The good news is a large chunk of ASX-listed explorers and miners are doing the right thing and sinking more cash into their projects.
Data provided by MakCorp shows that 63 per cent of ASX-listed resource companies spend more on their projects, including exploration and development, than on admin and staff.
Of the 692 companies that released reports for the first quarter of the 2019 financial year, 436 spent more on their projects.
The average worked out to about a 30 per cent spend on admin and staff with the rest devoted to advancing projects.
But that leaves 256 companies that spend more on admin and staff, averaging 71 per cent.
There could be a number of reasons that is the case though.
For example, the companies spending low or no money on projects could be in suspension or awaiting finance.
Meanwhile, others that are advancing projects may be hiring more staff or incurring costs related to feasibility studies.
So investors should do some research and speak to the resources companies they are considering investing in.
Self-funded retiree Elizabeth Bradshaw thinks it’s “very important” to look at how much a company is spending on its projects versus its corporate costs.
“I haven’t really balanced that and I think a lot of shareholders get nervous about it,” she told Stockhead this week at a women-focused investor session hosted by manganese explorer Bryah Resources (ASX:BYH).
“I never thought that the shareholders would be able to dominate how much people receive as a bonus but that’s finally coming through. We’re actually having a say in that.”
An office is even better when it’s free
Advent Gold, which is looking to launch an initial public offering and list on the ASX, is extremely passionate about keeping its admin costs low.
Boss Adam McKay said in a LinkedIn post last week that he looked at lots of commercial offices ranging in price from $750 to $2500 per month.
But said he was much happier working his “butt off” in a free space provided by a friend for the time being.

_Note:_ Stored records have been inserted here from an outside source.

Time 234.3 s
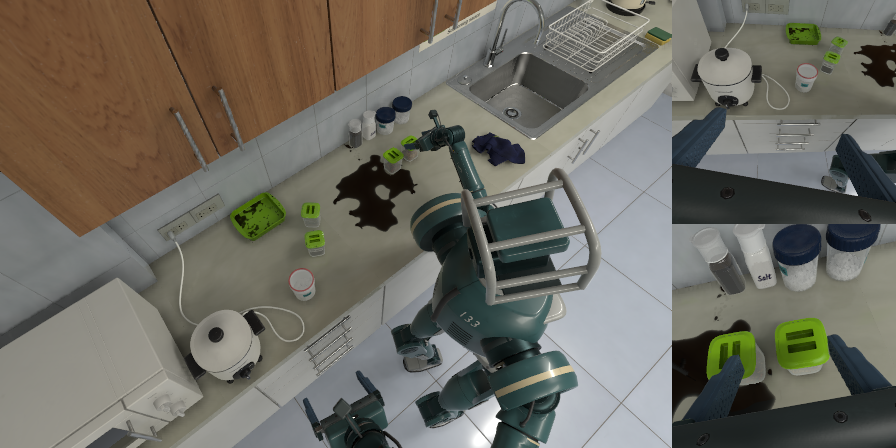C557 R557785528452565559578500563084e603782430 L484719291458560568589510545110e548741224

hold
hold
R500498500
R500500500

“Let’s say I am saving $1200 per month. That’s approximately 10 metres of RC [reverse circulation] drilling in NZ,” Mr McKay explained.
“Over a year, that’s 120 metres of RC drilling. If I need an impressive space for meetings, I’ll make use of brokers’ offices or short-term meeting room hires.
“Times are changing. Would you back a company that wants every single dollar possible going into the ground, or one with a nice office and excessive staff numbers?”
Lion Selection Group director Hedley Widdup told Stockhead that how much of a company’s cash goes into the ground is a factor he weighs up as an investment manager.
“If there’s a raising for say $2.5m, how much of that is going to go into the ground or the project and how much of it is going to go into wages and other things?
“Some companies are much better at managing that than others.
“There are some very, very well paid executives going around small companies who are achieving comparatively very little.
“On the opposite end of the scale I’ve seen some very impressive executives who own a meaningful amount of shares, which they’ve bought with their own money, and don’t get paid a hell of a lot.”